И не потому, что не мог отдаться азарту обмена. Для этого у него кое-что все же было. Очень немного, но было. Однако Антошка даже и не стал, в отличие от Зины и Клавы, заниматься ярмарочной сделкой.
Его тяготило и мучало другое.
С недоумением и даже отчаянием он обнаружил, что за месяц с лишним пути от поселка до Славгорода прямо-таки смертельно влюбился сразу в двух — в Катеньку Клетскую и Веронику.
Ее он тоже знал хорошо: красивая, выделяющаяся манерами и нарядами даже среди инженерских дочек, она нередко приходила в заводской клуб на субботние танцевальные вечера.
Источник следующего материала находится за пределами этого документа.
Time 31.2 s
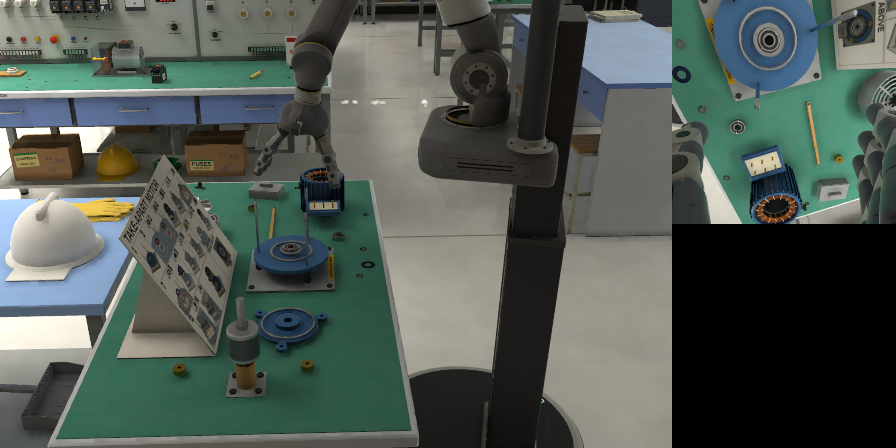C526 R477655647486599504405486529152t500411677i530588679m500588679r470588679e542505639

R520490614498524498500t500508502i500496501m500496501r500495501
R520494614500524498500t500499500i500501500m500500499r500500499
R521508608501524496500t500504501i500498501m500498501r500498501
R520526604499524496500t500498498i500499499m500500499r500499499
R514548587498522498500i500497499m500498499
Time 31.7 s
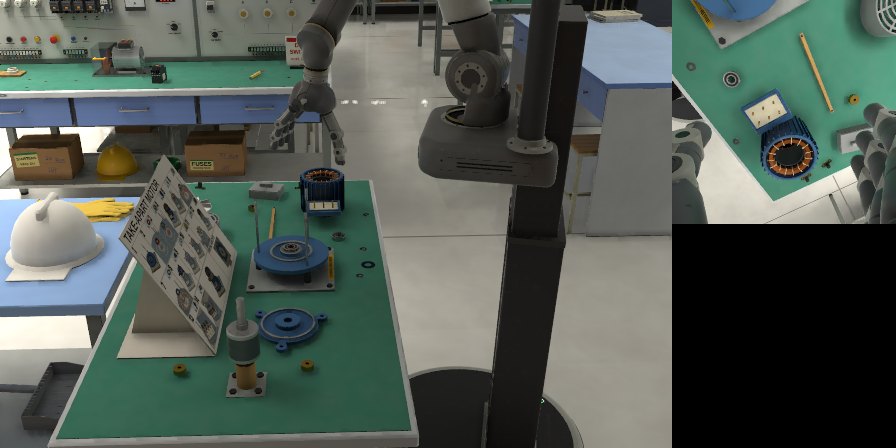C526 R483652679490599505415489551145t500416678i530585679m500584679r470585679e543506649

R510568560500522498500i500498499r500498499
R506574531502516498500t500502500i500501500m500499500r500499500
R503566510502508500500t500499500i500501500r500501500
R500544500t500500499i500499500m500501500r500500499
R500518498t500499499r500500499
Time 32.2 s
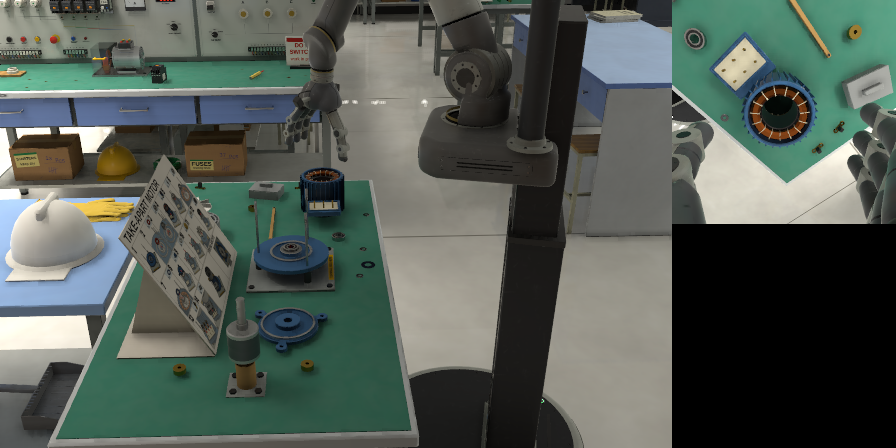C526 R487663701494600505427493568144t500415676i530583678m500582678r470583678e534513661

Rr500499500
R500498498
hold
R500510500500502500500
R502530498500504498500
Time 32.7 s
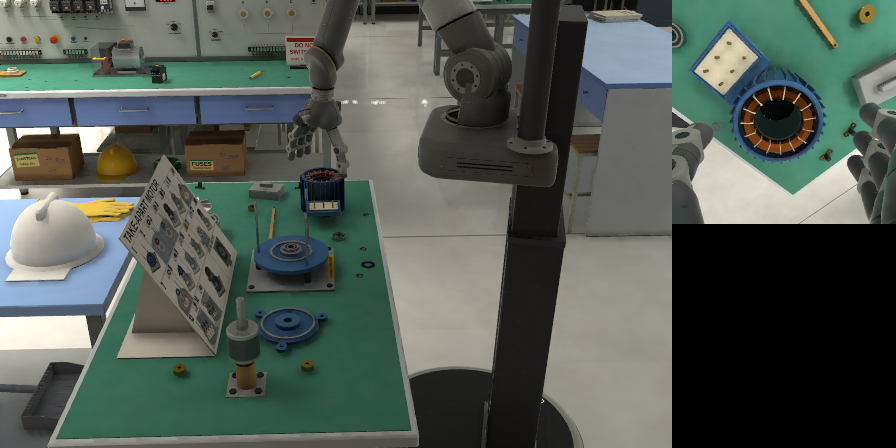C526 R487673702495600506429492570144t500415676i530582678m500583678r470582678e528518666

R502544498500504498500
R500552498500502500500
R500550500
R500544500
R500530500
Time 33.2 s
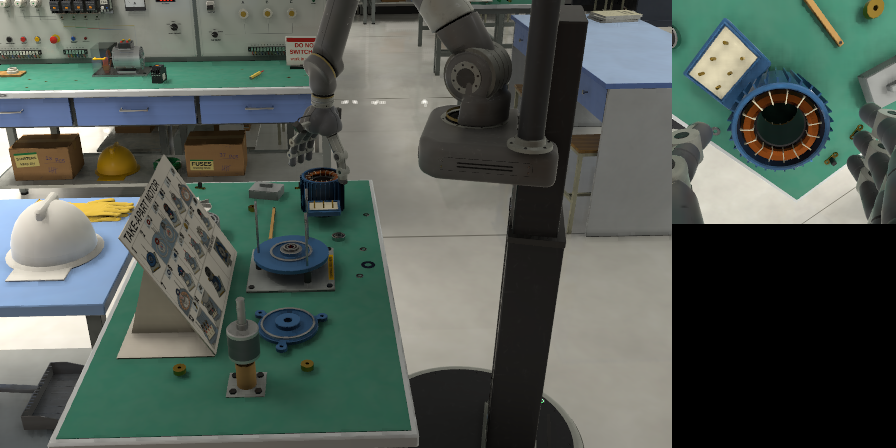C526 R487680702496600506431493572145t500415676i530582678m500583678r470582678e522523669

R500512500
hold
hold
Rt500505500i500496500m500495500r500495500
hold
Ходить туда комсомольцы вначале чурались: буржуйский… американский. Но после закрытия кинотеатра в поселке стало так скучно, что волей-неволей Антошке и его друзьям пришлось вначале настороженно, бочком, но все-таки время от времени заглядывать в этот буржуйский клуб.
Оказалось, что там по субботам буржуев совсем и нет: вместо них толчется много знакомых рабочих ребят и девчат, в том числе комсомолок, и что танцуют они не какие-нибудь чужие, а давно известные танцы — вальс, краковяк, цыганочку.
Большинство рабочих парней стояло вдоль стен, не решаясь приглашать на танец даже знакомых девушек, а тем более таких, как сестры Клетские или Вероника. Вначале не решался на это и Антошка. Но не приметить красивую, рослую девушку он не мог.
Приметить — да… но чтобы влюбиться?! В эту во всем чужую (а что чужая — разумелось само собой) девицу дворянских кровей? Дочь бывшей фрейлины и полковника царской службы? Стыд и позор!
С Катенькой было проще.
Правда, Петр Петрович Клетский тоже из бывших. Но и прежде, а особенно за время общения в пути — многие представления не только о «барышне» Катеньке, но и о «министре планирования и финансов» решительно изменились не только у Антошки, но и у таких надежных партийцев, как Веритеев и другие члены штаба.
В дороге люди узнаются куда как быстрее и непосредственнее, чем в других условиях, — по множеству мелочей. Притворство здесь почти невозможно. А Петр Петрович, не говоря уж о Катеньке, и не думал в чем-нибудь притворяться — Антошка это чувствовал твердо. Наоборот, вел себя по-домашнему просто… В вагоне, где Клетские ехали, ему даже дали прозвище: «Наш шеф-повар», и Петр Петрович явно гордился этим.
На каждой длительной остановке, едва эшелон принимали на запасной путь, что означало стоянку на два- три дня, возле вагонов немедленно начинали пылать костры.